Tortellini with Chicken, Broccoli and Walnuts

Tortellini with Chicken, Broccoli and Walnuts

Asian cooking techniques meet European ingredients.  To avoid cross contamination, cut up all vegetables before dicing raw chicken.

  • 12 oz dried mushroom tortellini
  • ½ tsp salt
  • 1 tsp oil
  • ¾ cup raw walnut pieces
  • 1 tsp oil
  • 4 cups broccoli florettes
  • 1 ½ cup chicken broth
  • 1/2 cup chopped onion
  • 1 Roma tomato, washed, cored and diced
  • 2 tbsp butter
  • 1 pound boneless skinless chicken tenderloins or breast meat, diced
  • 4 tsp cornstarch
  • Freshly ground pepper
  • ½ cup crumbled feta cheese

Heat up a generous quantity of water to boil tortellini, add salt and oil.  When water reaches a rollicking boil, add tortellini and cook, stirring occasionally.  Cook for 10 minutes or until tortellini is al dente.  Drain and return to the pot.

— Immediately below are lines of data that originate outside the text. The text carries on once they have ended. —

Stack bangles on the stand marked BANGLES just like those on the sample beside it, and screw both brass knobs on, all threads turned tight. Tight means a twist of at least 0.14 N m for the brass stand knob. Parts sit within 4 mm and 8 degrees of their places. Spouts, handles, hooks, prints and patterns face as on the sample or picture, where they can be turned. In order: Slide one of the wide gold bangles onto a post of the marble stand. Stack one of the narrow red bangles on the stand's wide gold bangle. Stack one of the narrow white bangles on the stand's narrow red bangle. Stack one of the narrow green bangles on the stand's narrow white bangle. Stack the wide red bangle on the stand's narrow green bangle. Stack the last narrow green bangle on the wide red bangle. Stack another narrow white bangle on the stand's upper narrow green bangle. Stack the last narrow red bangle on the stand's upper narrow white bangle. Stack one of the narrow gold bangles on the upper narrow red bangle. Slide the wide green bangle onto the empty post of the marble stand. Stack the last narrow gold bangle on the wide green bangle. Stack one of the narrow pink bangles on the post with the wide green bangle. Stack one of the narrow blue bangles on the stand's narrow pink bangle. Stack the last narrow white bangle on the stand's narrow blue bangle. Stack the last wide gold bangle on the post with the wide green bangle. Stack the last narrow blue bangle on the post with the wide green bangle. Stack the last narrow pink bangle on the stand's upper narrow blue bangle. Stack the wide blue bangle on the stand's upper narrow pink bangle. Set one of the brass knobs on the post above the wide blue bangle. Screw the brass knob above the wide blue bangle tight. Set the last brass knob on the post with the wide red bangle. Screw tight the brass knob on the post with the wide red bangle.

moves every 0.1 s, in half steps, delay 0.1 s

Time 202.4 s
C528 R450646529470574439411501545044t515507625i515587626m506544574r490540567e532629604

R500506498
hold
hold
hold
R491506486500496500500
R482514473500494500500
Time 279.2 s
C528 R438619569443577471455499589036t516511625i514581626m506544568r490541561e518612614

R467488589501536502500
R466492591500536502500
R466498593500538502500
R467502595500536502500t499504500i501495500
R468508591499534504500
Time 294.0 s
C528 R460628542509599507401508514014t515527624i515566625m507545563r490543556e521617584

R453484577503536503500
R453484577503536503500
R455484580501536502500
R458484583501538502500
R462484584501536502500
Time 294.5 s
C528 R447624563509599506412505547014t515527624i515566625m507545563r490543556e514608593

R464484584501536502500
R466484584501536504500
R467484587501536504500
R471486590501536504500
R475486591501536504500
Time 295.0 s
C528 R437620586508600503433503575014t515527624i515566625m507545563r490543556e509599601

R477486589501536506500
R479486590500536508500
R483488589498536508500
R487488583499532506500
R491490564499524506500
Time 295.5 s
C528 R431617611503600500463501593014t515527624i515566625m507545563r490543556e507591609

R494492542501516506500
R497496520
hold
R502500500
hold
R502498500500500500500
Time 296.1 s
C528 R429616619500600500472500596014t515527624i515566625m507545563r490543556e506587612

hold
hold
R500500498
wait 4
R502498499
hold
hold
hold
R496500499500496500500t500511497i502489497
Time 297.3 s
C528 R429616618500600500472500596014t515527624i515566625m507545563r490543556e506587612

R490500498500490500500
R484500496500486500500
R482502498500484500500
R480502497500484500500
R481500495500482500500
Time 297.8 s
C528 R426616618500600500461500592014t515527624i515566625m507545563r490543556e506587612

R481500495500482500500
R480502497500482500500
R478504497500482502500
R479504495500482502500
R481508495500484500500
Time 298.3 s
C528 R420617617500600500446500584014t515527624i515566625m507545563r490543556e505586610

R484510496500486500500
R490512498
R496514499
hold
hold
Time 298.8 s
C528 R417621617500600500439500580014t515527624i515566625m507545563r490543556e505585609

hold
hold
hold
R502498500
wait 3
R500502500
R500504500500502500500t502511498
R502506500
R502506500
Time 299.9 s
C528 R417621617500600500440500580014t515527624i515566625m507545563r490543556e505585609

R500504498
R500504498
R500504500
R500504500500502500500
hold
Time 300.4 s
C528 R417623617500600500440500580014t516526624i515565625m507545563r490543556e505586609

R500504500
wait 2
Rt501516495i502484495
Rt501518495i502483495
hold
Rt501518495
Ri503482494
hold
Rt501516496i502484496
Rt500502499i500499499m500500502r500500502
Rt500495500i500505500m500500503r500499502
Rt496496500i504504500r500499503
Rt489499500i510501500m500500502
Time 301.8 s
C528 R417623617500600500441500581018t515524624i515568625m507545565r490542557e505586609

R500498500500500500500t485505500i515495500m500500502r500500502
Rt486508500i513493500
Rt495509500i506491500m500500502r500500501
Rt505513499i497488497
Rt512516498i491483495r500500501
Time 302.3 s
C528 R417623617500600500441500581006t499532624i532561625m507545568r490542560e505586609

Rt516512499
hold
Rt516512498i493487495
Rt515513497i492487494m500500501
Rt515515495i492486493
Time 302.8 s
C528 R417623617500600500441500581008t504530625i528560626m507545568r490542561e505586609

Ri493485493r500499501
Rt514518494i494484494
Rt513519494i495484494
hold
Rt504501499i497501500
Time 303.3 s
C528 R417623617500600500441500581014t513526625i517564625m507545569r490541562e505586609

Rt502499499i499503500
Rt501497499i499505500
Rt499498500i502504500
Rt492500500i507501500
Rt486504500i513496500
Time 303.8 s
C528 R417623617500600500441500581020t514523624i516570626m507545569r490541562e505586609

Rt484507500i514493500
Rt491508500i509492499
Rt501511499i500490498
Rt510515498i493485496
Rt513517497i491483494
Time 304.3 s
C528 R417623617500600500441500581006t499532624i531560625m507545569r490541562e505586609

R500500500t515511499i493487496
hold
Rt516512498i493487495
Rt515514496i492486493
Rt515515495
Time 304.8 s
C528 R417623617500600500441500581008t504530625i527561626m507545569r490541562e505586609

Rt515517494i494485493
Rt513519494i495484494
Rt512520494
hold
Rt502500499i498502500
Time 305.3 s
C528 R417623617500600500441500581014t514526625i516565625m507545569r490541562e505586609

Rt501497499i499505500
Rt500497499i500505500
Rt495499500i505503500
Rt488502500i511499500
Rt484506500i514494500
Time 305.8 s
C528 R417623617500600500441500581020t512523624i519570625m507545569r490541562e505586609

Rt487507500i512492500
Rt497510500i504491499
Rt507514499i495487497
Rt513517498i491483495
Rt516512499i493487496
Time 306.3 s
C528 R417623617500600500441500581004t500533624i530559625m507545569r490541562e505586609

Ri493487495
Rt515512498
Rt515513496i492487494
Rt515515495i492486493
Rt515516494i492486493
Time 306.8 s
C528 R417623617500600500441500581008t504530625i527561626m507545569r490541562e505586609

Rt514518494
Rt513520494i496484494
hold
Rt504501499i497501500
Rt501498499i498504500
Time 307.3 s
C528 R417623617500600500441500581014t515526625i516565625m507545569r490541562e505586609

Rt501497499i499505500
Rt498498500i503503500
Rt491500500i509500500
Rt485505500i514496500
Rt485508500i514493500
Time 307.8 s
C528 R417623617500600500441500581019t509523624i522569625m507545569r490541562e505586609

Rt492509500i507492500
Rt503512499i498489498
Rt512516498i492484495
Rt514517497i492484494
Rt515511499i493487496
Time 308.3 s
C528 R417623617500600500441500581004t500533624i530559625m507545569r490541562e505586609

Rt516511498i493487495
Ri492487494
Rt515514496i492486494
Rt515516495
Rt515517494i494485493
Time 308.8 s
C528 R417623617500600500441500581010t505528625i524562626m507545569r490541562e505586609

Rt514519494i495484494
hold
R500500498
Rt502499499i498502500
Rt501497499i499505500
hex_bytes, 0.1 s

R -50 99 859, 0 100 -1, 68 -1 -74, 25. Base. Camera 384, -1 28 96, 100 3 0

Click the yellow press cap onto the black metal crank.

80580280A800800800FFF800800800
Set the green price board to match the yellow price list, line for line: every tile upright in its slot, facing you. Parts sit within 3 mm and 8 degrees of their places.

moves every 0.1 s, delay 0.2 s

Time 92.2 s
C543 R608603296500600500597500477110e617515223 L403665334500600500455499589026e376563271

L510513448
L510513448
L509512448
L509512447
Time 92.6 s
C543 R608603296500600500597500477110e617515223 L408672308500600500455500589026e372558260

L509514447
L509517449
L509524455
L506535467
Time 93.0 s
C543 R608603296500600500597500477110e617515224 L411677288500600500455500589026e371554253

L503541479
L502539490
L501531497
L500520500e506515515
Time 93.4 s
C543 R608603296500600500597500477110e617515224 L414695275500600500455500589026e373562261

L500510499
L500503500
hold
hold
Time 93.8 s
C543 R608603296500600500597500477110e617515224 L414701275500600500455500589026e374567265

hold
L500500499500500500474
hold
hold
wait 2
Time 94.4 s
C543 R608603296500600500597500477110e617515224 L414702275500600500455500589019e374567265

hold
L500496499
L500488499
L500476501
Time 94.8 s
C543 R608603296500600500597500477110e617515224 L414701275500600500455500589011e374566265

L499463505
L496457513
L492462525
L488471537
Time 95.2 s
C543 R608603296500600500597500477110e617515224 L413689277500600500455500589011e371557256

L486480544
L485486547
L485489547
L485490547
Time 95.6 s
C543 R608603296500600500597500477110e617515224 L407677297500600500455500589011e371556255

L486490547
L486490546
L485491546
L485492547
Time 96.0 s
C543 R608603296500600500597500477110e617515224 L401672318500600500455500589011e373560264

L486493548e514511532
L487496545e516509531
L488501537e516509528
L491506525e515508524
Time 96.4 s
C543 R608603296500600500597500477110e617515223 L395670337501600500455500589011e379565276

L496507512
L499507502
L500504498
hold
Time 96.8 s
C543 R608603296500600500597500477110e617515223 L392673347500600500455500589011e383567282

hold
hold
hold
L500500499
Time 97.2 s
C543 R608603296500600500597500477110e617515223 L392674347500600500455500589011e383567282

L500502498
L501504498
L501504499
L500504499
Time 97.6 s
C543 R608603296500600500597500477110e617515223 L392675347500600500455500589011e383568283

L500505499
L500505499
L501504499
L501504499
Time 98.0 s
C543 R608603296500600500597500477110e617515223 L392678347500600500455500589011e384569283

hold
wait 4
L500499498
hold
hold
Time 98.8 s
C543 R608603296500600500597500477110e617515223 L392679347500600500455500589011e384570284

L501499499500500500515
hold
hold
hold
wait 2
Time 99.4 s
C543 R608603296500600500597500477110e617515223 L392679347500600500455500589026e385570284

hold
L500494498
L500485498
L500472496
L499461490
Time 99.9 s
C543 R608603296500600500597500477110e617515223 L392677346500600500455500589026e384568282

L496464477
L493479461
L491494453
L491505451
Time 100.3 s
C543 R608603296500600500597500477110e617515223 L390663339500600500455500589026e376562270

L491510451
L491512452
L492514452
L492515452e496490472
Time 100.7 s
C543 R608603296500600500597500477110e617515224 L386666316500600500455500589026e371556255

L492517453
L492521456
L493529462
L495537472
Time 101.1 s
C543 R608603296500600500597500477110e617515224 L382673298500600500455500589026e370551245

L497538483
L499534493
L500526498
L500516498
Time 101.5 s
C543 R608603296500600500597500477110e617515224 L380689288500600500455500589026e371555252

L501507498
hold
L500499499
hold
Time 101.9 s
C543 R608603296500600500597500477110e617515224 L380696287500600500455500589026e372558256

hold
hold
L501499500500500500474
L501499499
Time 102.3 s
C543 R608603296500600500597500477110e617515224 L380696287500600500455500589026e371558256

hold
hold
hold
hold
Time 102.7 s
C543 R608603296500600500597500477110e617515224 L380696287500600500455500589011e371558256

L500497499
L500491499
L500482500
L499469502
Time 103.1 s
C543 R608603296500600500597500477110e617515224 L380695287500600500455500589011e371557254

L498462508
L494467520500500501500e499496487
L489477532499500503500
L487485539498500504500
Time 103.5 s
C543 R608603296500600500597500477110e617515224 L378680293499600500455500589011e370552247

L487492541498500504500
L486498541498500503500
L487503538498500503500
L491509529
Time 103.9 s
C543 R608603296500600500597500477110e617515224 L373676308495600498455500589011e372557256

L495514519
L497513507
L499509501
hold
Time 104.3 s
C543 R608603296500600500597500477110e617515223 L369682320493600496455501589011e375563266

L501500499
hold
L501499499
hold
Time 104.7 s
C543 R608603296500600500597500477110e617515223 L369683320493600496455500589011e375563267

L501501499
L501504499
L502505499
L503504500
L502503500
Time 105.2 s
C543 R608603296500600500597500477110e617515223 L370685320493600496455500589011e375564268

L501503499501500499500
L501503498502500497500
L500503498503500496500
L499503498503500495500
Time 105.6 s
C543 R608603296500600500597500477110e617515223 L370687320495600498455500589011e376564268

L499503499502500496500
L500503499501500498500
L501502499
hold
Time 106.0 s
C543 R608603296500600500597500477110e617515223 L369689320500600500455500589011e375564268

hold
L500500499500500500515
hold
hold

While tortellini is cooking, prepare ingredients, washing and chopping vegetables and dicing chicken. Heat 1 tsp oil in a wok over medium high heat.  Add walnuts and stir them until lightly browned.  Scoop them out and drain them on a paper towel.  Wipe wok surface clean with a clean kitchen towel.

After tortellini has been drained, heat up the  wok over high heat.   Add broccoli and ½ cup broth, cover and steam for 2-3 minutes or until broccoli is tender crisp and broth evaporated.  Scoop out broccoli and add it to the pasta.  Heat 1 tbsp butter in the wok and add diced chicken, stir frying it until the chicken turns color and is firm – about 3 minutes.  Scoop out chicken and add it to the broccoli-pasta.  Add remaining butter and onions to wok.  Stir until onions are translucent.  Blend remaining 1 cup broth with cornstarch and add it to the pan.

When sauce is thick, add tortellini, broccoli, chicken and tomatoes.  Cook until tomatoes have been heated up.  Add freshly ground pepper to taste.  Scoop into shallow bowls and sprinkle cheese and walnuts on top.  Makes 6 servings.